Index hide2 For the second quarter of the year, the leading service of the streaming dropped again, reporting a loss of 970 thousand subscribers.
In 2021, Netflix reached 30 billion dollars, five billion more than in 2020.
For the second quarter of the year, the leading service of the streaming dropped again, reporting a loss of 970 thousand subscribers.
Recently, Netflix announced that it added 2.4 million new followers to its platform.
After adding 2.4 million new subscribers, Netflix announced the end of shared accounts and by 2023 it will begin charging extra for those who share their profiles.
For Netflix, the first quarter of 2022 was one of falls, starting a process that, even from within the company, could already be seen coming, according to company statements.
At the beginning of the year, during the first quarter, there were 200 thousand users who decided to unsubscribea figure that, according to company estimates, would increase for the second quarter, anticipating losing two million more.
Finally, Official information from Netflix revealed that it was not two million, but 970 thousand subscribers who unsubscribed from the platforma hard blow if we consider that other platforms such as Paramount Plus or Disney Plus are experiencing significant growth.
In general terms, we are talking about a market that is in constant movement, which is why content innovation plays an important role when it comes to reaching new consumers.
Starting from this premise, Netflix seems to have understood it this way and, for this 2022, it opted for a series of contents that, without a doubt, paid off: ‘The Tinder Scammer’, ‘Stranger Things 4’ Y ‘Dahmer’the latter even managed to set a new record in the history of the platform.
According to what has been revealed, ‘Dahmer’ has added up to 205.33 million hours in its third week of existencea figure that not even series like ‘The Bridgertons’, ‘Stranger Things’ or ‘The Witcher’ achieved during the same period.

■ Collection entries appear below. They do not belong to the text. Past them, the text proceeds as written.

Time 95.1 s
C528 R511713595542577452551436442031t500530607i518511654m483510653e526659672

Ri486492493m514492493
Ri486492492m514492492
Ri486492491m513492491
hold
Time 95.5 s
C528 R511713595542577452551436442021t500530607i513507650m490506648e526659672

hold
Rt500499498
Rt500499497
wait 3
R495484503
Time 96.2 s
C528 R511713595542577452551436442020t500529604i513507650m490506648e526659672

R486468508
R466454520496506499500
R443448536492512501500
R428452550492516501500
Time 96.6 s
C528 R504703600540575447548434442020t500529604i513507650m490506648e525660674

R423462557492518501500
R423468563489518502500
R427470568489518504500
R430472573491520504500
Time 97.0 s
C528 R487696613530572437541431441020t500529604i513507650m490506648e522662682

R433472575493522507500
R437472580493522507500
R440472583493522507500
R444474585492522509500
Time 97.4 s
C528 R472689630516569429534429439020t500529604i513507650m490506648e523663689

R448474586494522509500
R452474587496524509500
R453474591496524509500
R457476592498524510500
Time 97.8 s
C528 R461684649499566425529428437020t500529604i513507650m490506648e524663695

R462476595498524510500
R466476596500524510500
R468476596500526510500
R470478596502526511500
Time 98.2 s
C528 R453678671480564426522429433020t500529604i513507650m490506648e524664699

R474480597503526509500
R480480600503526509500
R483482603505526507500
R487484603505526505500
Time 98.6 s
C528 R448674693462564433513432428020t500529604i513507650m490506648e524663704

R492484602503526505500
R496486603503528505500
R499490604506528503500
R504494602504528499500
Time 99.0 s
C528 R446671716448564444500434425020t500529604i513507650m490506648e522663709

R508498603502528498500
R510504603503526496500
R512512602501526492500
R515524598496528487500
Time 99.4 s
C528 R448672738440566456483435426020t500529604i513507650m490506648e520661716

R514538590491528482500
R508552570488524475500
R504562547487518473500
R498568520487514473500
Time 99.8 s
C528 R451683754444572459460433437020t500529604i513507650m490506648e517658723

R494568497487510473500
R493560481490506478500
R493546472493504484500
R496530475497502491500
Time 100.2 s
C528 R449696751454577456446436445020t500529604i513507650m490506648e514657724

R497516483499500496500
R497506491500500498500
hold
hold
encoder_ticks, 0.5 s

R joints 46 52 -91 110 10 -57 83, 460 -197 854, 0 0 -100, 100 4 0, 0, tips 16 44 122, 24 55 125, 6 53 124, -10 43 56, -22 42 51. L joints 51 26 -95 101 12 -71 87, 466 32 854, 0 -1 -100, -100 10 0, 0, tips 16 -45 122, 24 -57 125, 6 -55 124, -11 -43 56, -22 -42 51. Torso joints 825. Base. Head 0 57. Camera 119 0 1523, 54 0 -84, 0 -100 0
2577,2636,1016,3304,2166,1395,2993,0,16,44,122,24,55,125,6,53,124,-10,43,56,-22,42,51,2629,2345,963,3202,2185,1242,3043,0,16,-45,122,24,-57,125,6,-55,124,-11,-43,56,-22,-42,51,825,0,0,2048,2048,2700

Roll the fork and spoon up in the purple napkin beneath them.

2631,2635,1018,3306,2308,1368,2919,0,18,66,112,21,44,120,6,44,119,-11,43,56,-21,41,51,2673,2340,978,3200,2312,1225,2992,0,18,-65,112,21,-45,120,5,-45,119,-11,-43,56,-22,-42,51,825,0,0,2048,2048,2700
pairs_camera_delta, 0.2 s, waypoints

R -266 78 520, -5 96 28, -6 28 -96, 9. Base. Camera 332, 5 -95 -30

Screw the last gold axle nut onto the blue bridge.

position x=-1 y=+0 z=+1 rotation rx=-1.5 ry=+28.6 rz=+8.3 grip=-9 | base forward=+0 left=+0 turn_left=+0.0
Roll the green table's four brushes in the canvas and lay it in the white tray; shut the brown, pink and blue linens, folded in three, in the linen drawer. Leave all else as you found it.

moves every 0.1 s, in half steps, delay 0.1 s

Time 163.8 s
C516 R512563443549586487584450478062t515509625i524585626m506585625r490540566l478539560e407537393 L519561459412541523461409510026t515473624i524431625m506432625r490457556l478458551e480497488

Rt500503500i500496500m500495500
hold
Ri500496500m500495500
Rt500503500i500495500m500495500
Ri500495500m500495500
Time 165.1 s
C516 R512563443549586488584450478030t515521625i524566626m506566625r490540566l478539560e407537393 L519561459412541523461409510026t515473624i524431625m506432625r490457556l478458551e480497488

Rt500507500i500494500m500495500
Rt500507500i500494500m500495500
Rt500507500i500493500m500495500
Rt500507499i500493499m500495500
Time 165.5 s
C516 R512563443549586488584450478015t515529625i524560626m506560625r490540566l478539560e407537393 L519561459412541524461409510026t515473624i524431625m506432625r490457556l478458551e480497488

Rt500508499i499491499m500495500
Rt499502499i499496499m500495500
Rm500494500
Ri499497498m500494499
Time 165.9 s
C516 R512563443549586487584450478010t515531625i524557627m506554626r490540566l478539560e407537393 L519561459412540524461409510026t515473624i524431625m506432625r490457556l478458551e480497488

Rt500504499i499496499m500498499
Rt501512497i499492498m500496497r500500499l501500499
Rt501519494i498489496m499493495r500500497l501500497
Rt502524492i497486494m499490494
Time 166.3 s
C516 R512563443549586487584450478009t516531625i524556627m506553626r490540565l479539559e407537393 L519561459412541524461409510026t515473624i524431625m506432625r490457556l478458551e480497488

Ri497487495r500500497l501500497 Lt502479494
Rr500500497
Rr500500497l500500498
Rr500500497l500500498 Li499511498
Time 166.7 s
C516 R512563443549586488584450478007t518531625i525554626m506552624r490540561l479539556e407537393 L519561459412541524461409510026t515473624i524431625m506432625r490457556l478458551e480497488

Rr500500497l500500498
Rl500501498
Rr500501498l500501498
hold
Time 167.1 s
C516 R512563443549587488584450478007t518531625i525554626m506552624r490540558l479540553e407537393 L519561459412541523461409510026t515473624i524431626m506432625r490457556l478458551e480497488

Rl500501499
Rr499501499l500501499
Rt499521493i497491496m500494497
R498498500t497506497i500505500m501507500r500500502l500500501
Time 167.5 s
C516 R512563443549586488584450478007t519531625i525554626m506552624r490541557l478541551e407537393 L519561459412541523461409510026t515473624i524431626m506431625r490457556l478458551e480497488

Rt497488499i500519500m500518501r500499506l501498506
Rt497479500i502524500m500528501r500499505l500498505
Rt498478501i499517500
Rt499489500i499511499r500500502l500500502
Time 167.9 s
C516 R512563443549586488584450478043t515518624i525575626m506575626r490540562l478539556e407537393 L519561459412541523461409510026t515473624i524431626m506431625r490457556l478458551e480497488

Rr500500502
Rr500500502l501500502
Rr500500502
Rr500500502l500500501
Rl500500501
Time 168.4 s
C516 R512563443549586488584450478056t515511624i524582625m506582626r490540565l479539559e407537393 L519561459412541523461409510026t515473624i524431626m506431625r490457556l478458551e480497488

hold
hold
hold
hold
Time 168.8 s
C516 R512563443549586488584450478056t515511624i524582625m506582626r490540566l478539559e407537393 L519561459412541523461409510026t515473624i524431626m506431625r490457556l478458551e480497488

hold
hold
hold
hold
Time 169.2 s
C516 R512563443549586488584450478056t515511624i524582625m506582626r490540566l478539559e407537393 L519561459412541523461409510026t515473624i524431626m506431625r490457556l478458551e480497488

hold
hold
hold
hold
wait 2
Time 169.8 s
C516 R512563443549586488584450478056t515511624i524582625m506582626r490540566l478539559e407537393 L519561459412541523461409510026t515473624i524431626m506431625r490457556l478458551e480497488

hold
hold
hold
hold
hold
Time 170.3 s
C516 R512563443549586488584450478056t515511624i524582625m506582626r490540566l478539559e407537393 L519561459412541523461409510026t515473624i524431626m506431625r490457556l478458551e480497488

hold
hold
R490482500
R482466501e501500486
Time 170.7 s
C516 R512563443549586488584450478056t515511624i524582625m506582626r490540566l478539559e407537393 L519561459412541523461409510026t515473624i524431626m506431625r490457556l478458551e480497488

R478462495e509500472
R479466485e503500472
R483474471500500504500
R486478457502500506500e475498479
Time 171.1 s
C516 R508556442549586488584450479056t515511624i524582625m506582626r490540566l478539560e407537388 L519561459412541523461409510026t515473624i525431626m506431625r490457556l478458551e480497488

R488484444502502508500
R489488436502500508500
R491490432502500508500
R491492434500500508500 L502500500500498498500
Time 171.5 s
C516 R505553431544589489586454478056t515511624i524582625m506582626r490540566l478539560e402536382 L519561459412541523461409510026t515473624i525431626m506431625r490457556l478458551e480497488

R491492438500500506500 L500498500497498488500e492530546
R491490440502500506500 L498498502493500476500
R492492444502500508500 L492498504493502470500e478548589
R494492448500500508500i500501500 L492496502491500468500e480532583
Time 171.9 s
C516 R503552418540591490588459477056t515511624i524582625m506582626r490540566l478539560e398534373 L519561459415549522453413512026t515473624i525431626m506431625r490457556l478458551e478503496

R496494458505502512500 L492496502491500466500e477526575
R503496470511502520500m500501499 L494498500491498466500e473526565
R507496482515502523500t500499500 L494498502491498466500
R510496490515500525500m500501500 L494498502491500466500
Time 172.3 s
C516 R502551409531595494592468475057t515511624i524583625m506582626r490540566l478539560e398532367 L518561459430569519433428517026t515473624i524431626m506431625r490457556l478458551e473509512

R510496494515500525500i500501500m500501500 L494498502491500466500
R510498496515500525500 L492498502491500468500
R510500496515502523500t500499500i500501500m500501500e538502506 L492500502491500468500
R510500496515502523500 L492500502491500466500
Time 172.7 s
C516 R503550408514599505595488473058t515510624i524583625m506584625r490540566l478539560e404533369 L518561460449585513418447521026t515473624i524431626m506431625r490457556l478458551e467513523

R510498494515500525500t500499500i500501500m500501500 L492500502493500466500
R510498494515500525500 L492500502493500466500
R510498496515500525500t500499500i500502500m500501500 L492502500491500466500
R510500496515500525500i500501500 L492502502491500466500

In March of this year, news broke that the Los Gatos, California-based company would start charging users who share their profiles, starting tests in countries like Chile, Costa Rica and Peru.
It is even worth noting that Netflix lists as “illicit” the fact that accounts between users are compared. In the terms of service, the Los Gatos, California platform states that all content accessed is for personal use, no comercialwhich is why, then, “it should not be shared with people who are not members of your household”.
Today, in the midst of a context in which the company is adding new subscribers (it is said that there are 2.4 million new followers), the theme of shared accounts has once again echoed within Netflix.
And it is that, new information has emerged, which indicates that, by 2023 the company will begin to make an extra charge for those who share their accounts. According to the company, “only people who live with you can use your account”, a message that had already been released, but now seems to offer a new alternative.
One of the options that will be launched to users is to transfer the configured profiles to a new account, as was announced a few days ago; nevertheless, the company also announced that it will allow creating ‘sub-accounts’ for extra memberspaying, yes, an additional amount, although the specific amount is unknown.
Without a doubt, the battle of streaming continues to generate interesting chapters, where each platform carries out its own positioning strategies in order to reach a greater number of subscribers, a situation that, ultimately, has reduced Netflix’s presence in the market, but which, towards the end of this 2022, seems to be composing the way.